To control AIDS, researchers in the pharmaceutical industry are screening compounds that can inhibit HIV-1 integrase, according to Rayment and Reznikoff. Because HIV-1 integrase and Tn5 transposase have similar structures, the Wisconsin scientists believe they now have a model system that can help scientists identify or design compounds effective in controlling HIV-1.
The paper's co-authors include Douglas Davies and Igor Goryshin. Davies worked with Rayment to develop the DNA-enzyme crystals and analyze them using X-ray crystallography. Goryshin, a molecular biologist, worked with Reznikoff in developing, isolating and purifying the transposase. The research team -- all with the Department of Biochemistry in the College of Agricultural and Life Sciences -- worked together to solve the structure of the complex.
In 1951, geneticist Barbara McClintock proposed "controlling elements" to explain genetic patterns she observed in corn.
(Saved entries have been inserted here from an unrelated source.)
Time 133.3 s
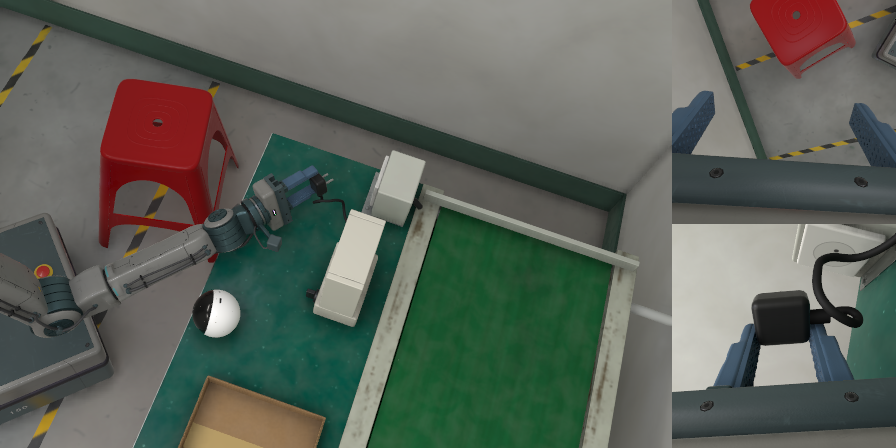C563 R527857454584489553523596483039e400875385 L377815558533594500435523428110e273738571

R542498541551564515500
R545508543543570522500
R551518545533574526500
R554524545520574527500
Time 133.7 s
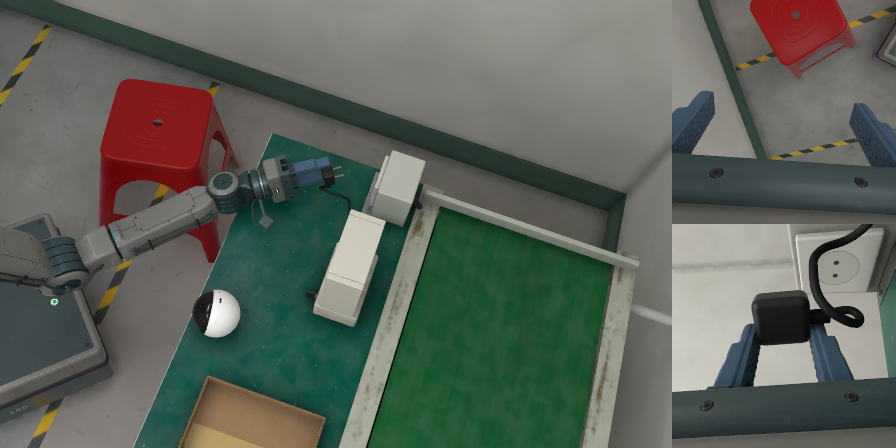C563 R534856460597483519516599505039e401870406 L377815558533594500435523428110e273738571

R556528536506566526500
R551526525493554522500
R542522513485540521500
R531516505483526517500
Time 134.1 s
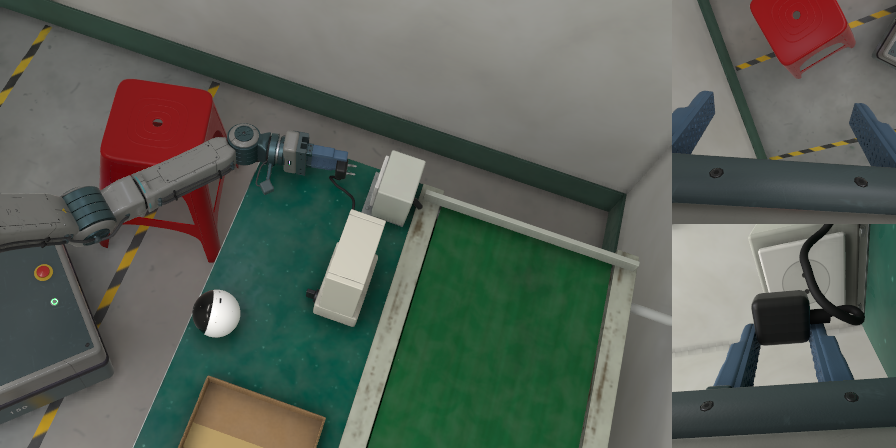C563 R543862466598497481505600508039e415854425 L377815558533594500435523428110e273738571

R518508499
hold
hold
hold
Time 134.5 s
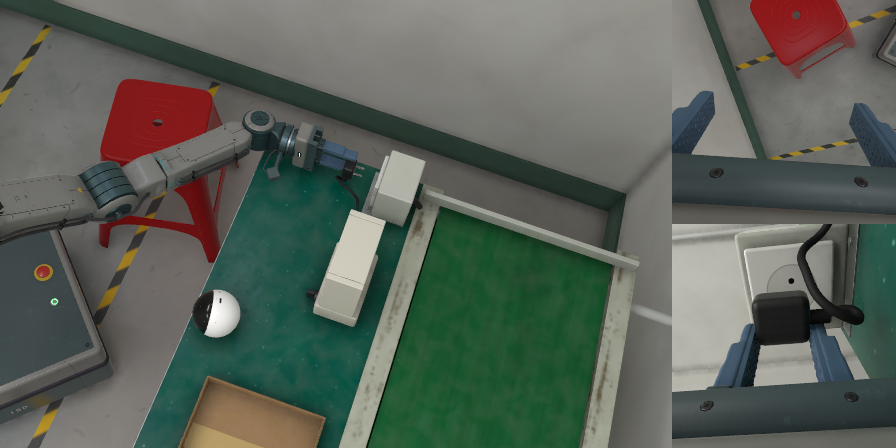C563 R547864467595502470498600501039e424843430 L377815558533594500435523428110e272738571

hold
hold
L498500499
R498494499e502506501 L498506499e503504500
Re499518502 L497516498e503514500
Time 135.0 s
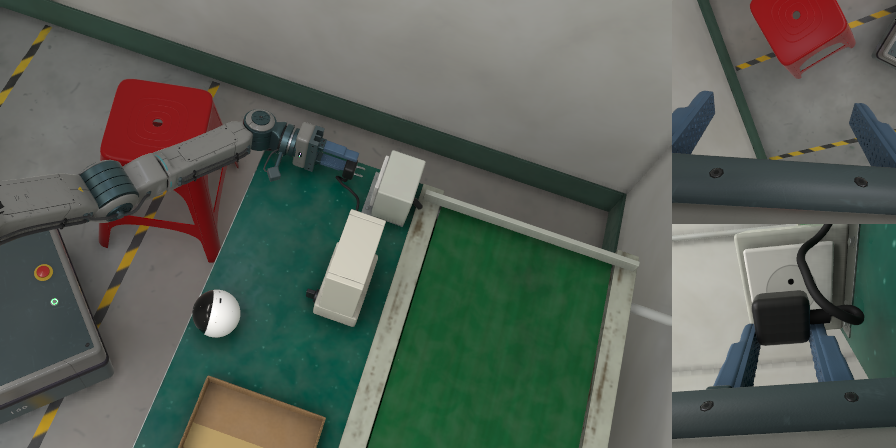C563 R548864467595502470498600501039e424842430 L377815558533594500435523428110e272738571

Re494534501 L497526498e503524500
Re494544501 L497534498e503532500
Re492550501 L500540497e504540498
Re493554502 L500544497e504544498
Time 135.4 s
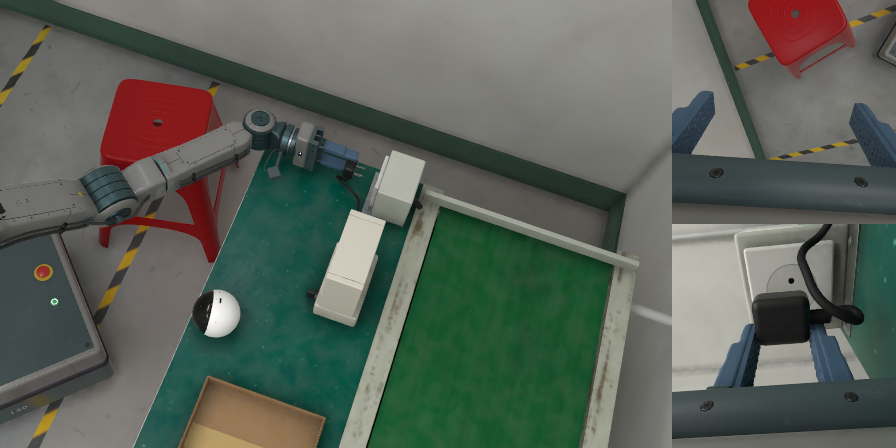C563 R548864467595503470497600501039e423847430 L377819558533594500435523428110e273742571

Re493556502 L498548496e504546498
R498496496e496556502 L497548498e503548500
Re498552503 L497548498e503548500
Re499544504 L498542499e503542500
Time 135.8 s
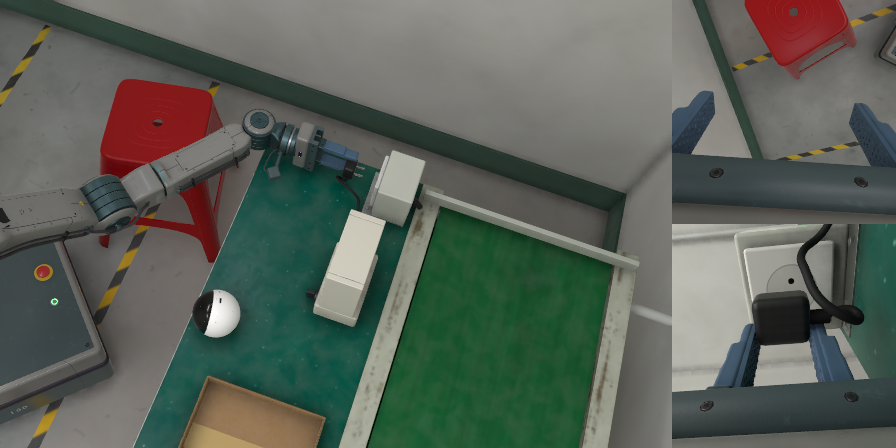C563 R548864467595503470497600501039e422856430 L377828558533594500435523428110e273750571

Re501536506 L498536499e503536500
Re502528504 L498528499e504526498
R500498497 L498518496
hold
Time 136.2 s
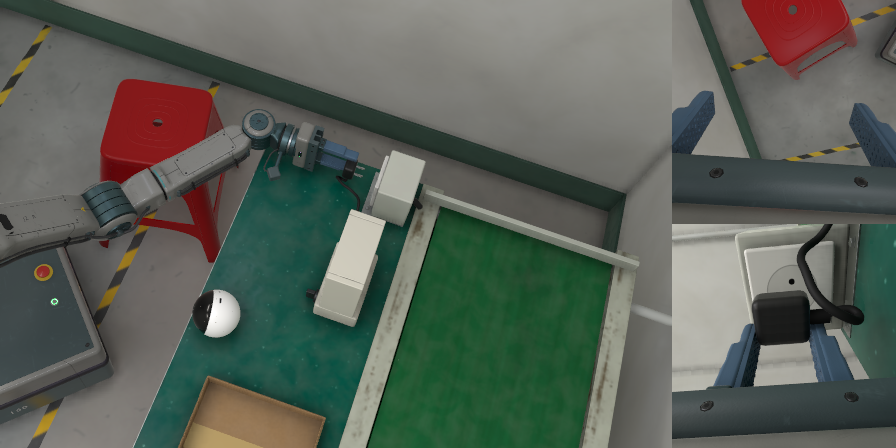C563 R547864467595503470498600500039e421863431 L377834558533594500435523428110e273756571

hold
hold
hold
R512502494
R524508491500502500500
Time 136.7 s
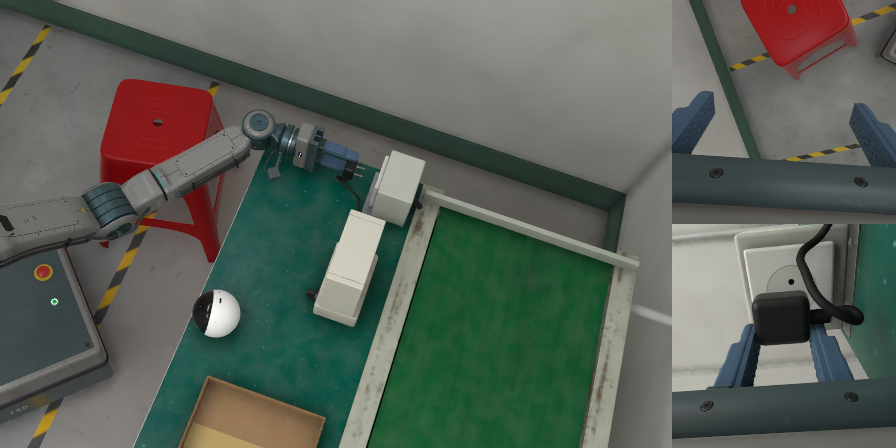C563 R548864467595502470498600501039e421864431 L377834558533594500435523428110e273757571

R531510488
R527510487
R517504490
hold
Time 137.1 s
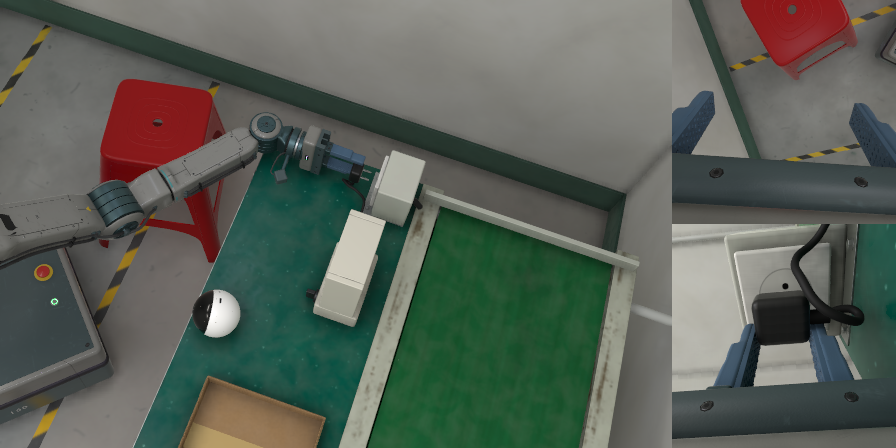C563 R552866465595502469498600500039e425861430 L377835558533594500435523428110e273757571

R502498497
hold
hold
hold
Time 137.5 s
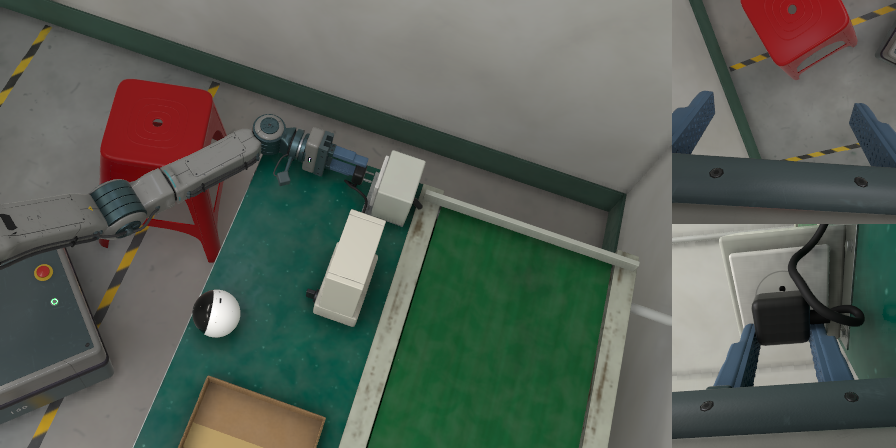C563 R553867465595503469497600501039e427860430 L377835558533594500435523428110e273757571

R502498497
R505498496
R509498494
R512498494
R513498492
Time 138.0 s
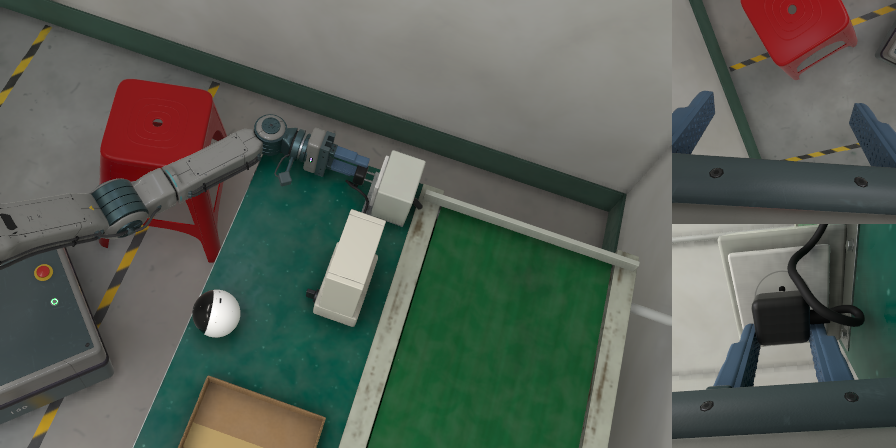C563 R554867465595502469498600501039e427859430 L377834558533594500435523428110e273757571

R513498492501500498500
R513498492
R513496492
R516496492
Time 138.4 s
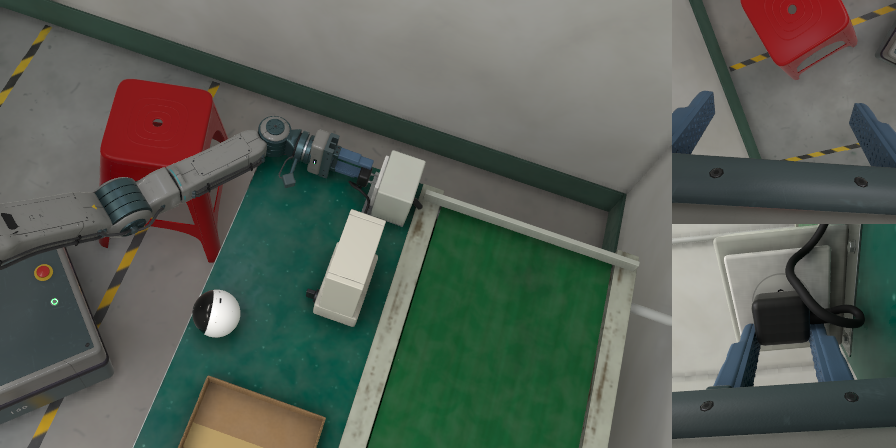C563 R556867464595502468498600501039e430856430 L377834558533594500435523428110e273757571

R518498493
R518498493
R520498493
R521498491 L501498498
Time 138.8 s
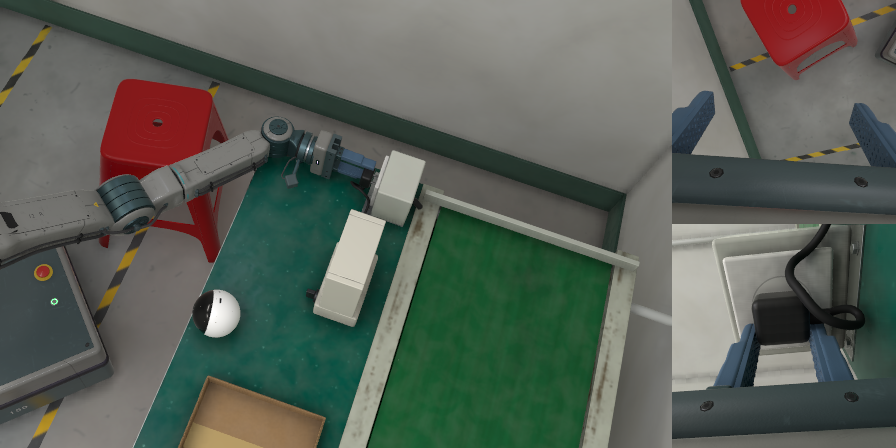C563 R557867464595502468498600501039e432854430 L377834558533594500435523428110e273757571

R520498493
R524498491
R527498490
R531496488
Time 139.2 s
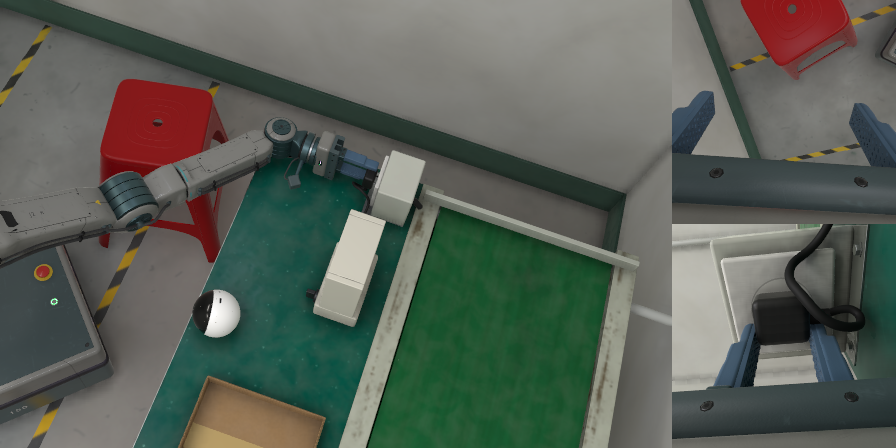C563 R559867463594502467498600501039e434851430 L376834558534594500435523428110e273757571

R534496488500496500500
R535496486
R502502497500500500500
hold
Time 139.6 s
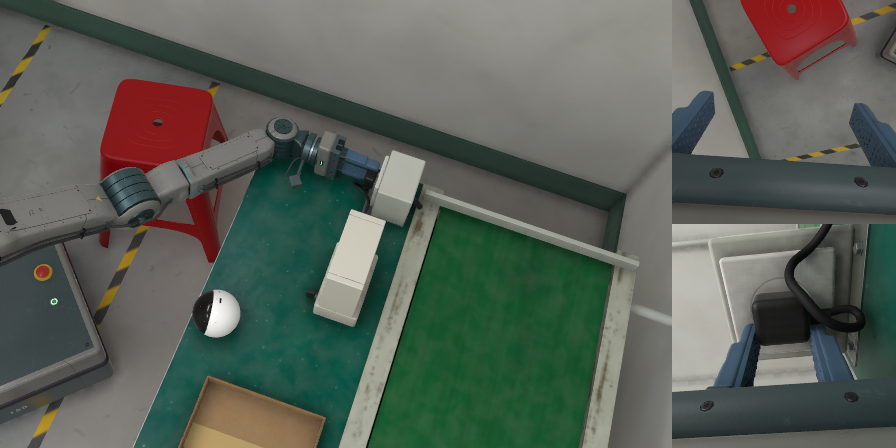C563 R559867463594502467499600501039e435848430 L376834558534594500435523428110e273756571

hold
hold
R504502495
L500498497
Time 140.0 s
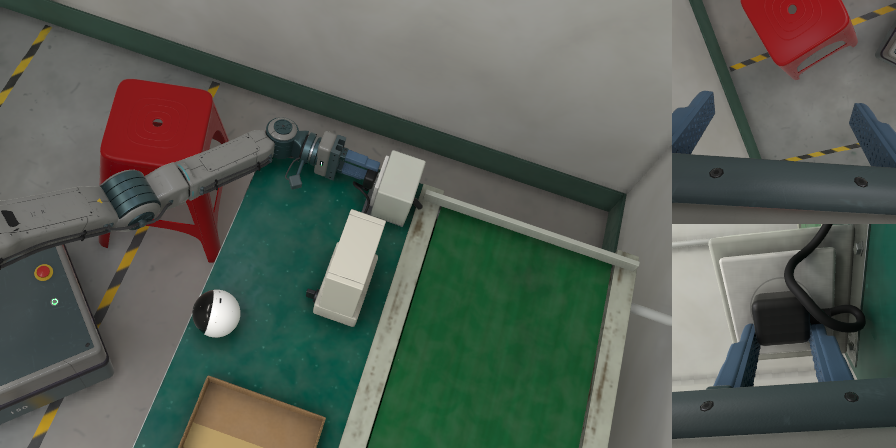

Many geneticists were slow to appreciate the importance McClintock's discovery, for which she received a Nobel Prize in 1983. However, researchers have since made remarkable progress in understanding the molecular nature transposable elements.
Past studies of the structure of the enzymes that trigger transposition have focused on the core region that cuts the element from DNA, Rayment says. Researchers have not known what the entire enzyme looks like or how it binds to and interacts with DNA. Capturing the 3-dimensional structure of the protein-DNA complex, allowed the UW-Madison team to present a much clearer view of how the enzyme and DNA interact at the molecular level.
Prior to transposition, one copy of Tn5 transposase binds to a specific region at one end of the transposon and a second copy binds to an identical region at the opposite end. Neither enzyme can cut DNA at the site to which it binds. When events produce a loop in the Tn5 transposable element the two enzymes at the ends come together. The Wisconsin research shows how the architecture of the resulting protein-DNA complex positions each enzyme so it can then cleave the opposite end of the transposable element DNA from its initial binding site. The Tn5-enzyme complex can then move freely before it inserts itself into a new location.
The research was supported by: state funding to the UW-Madison College of Agricultural and Life Sciences, and grants from the National Institute of General Medical Sciences; National Institute of Arthritis and Musculoskeletal and Skin Diseases; the U.S. Department of Energy; and a Vilas Associates Award from the UW-Madison.